For many people with MS, grief is more of a chronic, up-and-down
process—your feelings may compare to the grief you experience when a
loved one dies, and it may be a drastically different feeling.
Again, there is no right or wrong way to grieve. Some people with MS
report that they grieve with each new MS relapse that arises. Others
report that they grieved in the beginning when they were first
diagnosed, and then later when a major MS-related disability arose, like
losing the ability to walk or work.
GRIEF vs. DEPRESSION
It's important to understand that grief is different from clinical
depression, although "depression" is considered one of grief's five
stages.
The key distinguishing factor is that with grief, a person's
sorrow should not be all-consuming and it should resolve over time. In
addition, other symptoms like weight loss, agitation (seen by others in
how you react, move, and speak), feelings of excessive guilt, or
thoughts of suicide are indicative of possible clinical depression and
not grief.
If you are experiencing any symptoms of depression, be
sure to see your doctor for an evaluation. Depression is common in MS
and can be a symptom of MS itself and not just as a result of the
stressful factors MS places on your life.
COPING
While
right now, your grief may feel like a huge weight on your shoulders, a
nauseating ache in your stomach, or a dark rain cloud that never leaves
you, be reassured that grief does get better with time for the vast
majority of people.
In addition to letting time pass, there are
things you can do to heal yourself as you grieve. While not an
exhaustive list, these strategies can help you develop self-compassion
and build resiliency—two attributes that will help you to cope with the
losses and vulnerabilities imposed on you by MS.
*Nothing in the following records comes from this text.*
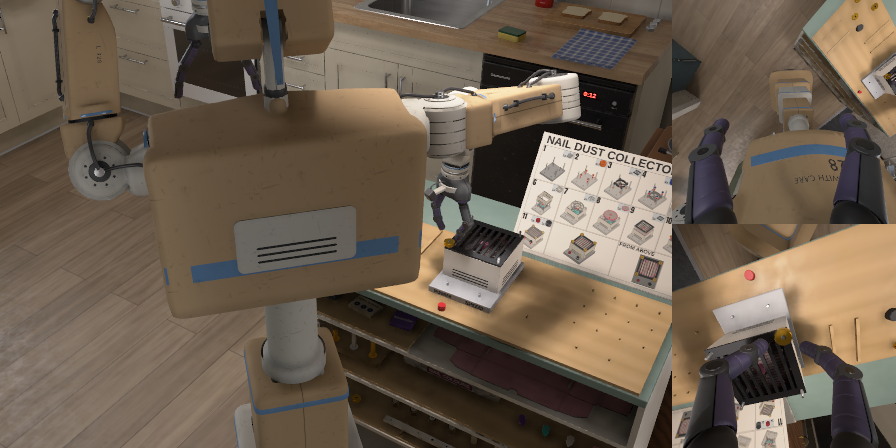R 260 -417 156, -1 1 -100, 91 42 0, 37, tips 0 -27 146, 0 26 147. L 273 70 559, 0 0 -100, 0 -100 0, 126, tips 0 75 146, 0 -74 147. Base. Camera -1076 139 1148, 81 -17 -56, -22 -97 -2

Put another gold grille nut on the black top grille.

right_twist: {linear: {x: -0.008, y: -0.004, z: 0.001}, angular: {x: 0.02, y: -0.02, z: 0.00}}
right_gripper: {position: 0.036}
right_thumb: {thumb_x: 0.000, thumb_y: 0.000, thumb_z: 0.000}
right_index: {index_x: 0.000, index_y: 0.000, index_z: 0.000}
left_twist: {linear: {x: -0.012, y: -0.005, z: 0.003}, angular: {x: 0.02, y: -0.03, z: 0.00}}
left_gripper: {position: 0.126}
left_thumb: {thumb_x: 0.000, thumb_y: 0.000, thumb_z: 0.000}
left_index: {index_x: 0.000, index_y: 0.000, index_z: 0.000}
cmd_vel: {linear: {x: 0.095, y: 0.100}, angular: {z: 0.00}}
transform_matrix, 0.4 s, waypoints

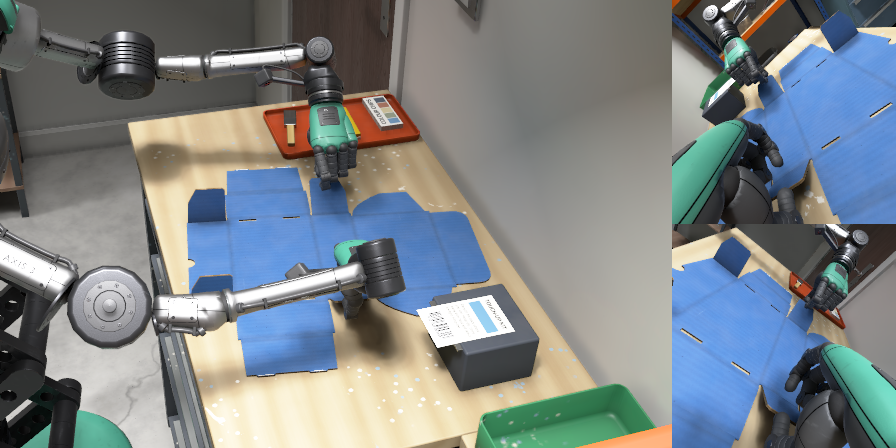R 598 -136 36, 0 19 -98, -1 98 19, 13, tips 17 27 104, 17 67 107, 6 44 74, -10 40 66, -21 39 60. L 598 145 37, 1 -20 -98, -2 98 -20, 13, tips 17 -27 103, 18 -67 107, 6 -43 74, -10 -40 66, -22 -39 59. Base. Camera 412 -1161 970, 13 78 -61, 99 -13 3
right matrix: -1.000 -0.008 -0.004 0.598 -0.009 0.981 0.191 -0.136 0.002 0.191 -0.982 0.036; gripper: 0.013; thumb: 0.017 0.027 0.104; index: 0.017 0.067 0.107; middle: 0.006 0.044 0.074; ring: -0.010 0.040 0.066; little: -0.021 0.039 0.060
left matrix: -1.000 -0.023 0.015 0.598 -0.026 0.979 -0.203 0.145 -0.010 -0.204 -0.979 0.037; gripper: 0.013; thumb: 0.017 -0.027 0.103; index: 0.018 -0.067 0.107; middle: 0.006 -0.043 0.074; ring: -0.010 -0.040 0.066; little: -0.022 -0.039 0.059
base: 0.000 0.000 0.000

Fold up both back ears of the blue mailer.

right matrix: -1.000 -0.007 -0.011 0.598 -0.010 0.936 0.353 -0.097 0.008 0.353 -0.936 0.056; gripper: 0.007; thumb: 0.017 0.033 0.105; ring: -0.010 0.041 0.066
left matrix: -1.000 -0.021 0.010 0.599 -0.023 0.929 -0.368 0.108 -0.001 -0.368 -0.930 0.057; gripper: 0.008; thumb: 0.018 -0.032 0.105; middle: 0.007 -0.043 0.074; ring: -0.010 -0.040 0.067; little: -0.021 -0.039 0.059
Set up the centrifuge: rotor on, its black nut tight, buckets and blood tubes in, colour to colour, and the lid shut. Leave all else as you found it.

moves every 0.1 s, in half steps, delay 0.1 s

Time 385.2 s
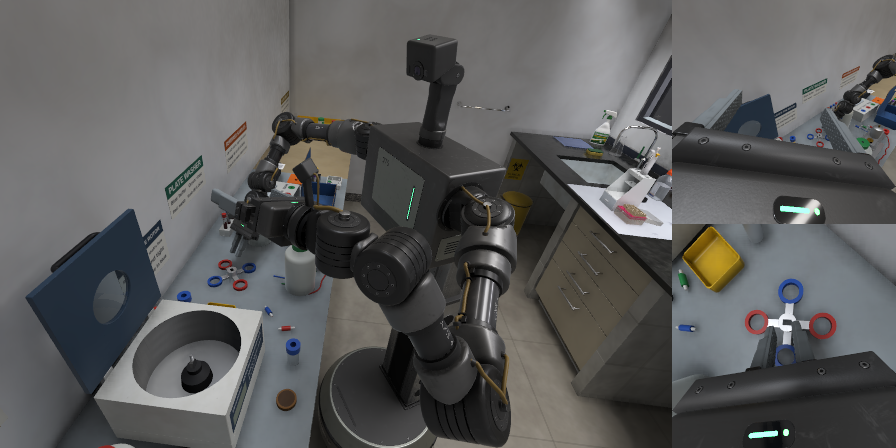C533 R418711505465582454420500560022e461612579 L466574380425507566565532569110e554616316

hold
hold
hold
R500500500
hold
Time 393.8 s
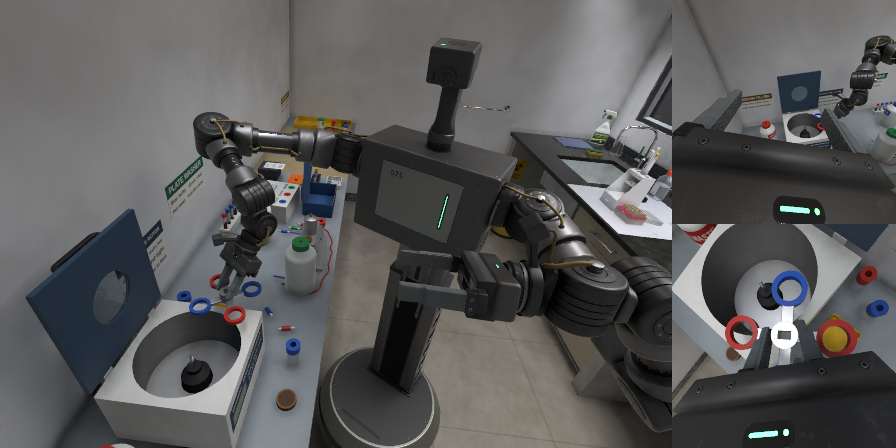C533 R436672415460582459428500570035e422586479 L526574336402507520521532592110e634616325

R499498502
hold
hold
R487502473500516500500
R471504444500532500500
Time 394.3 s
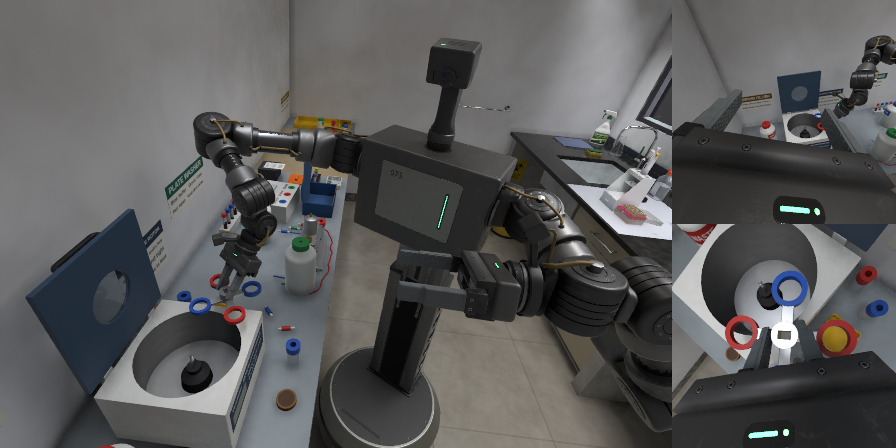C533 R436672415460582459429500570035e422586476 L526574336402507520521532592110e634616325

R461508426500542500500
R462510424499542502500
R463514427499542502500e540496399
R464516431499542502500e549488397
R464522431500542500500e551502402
-Keep a journal to record all your thoughts, worries, fears, and frustrations.
-Try to exercise each day to release natural endorphins, even if it's just a long walk with a friend or pet.
-Indulge in small comforts like grabbing a cup of coffee with a friend or watching a favorite movie.
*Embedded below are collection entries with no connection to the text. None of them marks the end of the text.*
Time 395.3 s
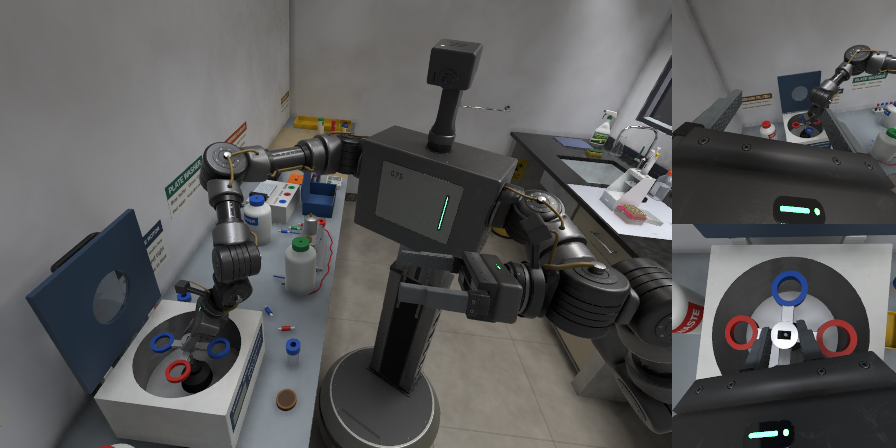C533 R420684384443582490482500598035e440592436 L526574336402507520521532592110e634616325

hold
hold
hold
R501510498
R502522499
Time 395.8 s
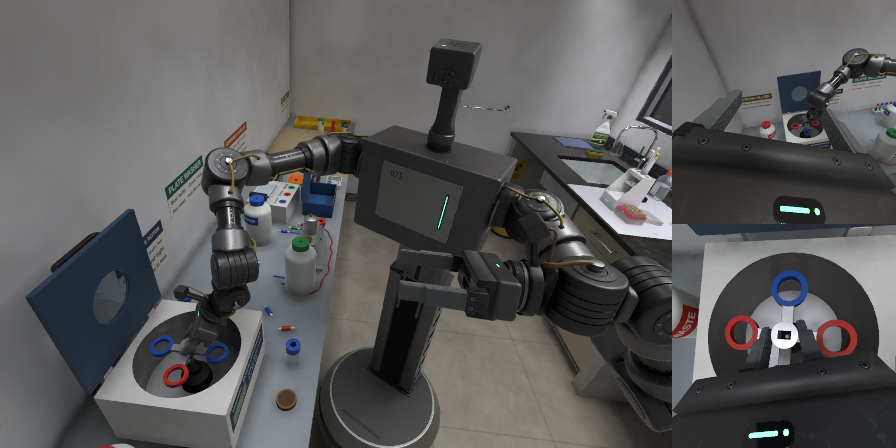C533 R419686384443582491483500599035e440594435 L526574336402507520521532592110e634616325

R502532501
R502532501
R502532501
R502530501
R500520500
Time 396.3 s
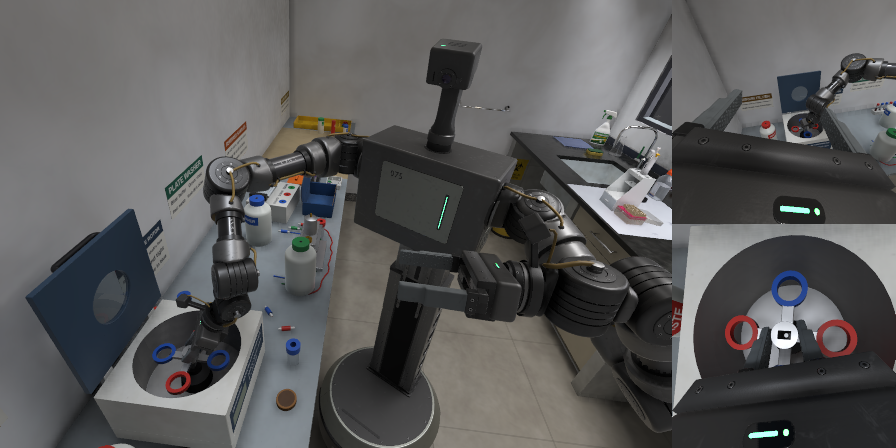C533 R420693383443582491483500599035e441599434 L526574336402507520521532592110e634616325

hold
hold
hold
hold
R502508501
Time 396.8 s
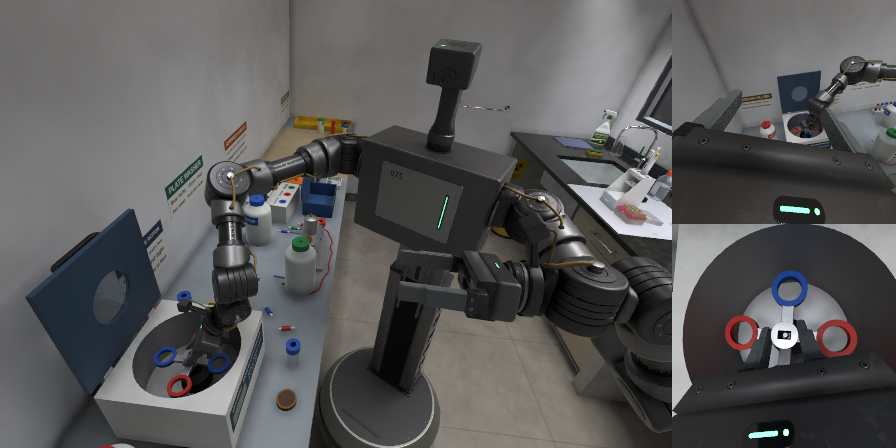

-Surround yourself with loved ones and/or consider joining a support group, like your local chapter of the National MS Society.
-Engage in mind-body therapy like mindfulness meditation or yoga.
-Change your way of thinking and living by learning and embracing positive psychology.
-Consider occupational therapy to build self-confidence and independence.
-Seek out guidance from a grief counselor or self-help group.
While most people associate grief with losing a loved one, it's
perfectly normal to grieve a diagnosis of MS, as well as the "losses"
brought on by having MS. These losses may be physical (e.g., loss of
mobility or energy) or cognitive (e.g., loss of mental prowess), as well
as mental or emotional (e.g., a diminishing sense of well-being and
identity).
TREATMENT
Grief is a normal reaction—so coping
with or managing your grief is probably a more appropriate term than
treatment. When coping with your grief, it's important to consider the
severity of your symptoms.
For instance, if you are feeling so
anxious or sad that you are having a hard time going to work or taking
care of household chores, then it's time to see your doctor. You may
need treatment—medication and talk therapy—for clinical depression or
generalized anxiety disorder.
On the flip side, if you are
feeling irritable or anxious here and there (meaning it's not extreme or
persistent), engaging in healthy coping strategies may be
useful—journaling, exercising, joining a support or self-help group, or
trying out a mind-body therapy, like mindfulness meditation.
A FINAL WORD
Grieving is a normal, albeit difficult, process. When related to MS,
it's a process that often repeats itself with each new symptom or
disability. Try to be gentle with yourself while you grieve, and
continue to embrace your emotions instead of repressing them. If your
grief is worsening or preventing you from performing your daily routine
for two or more weeks, please see your doctor. While you may seek out
guidance from a support group or counselor for managing your grief,
depression requires the care of a mental health professional.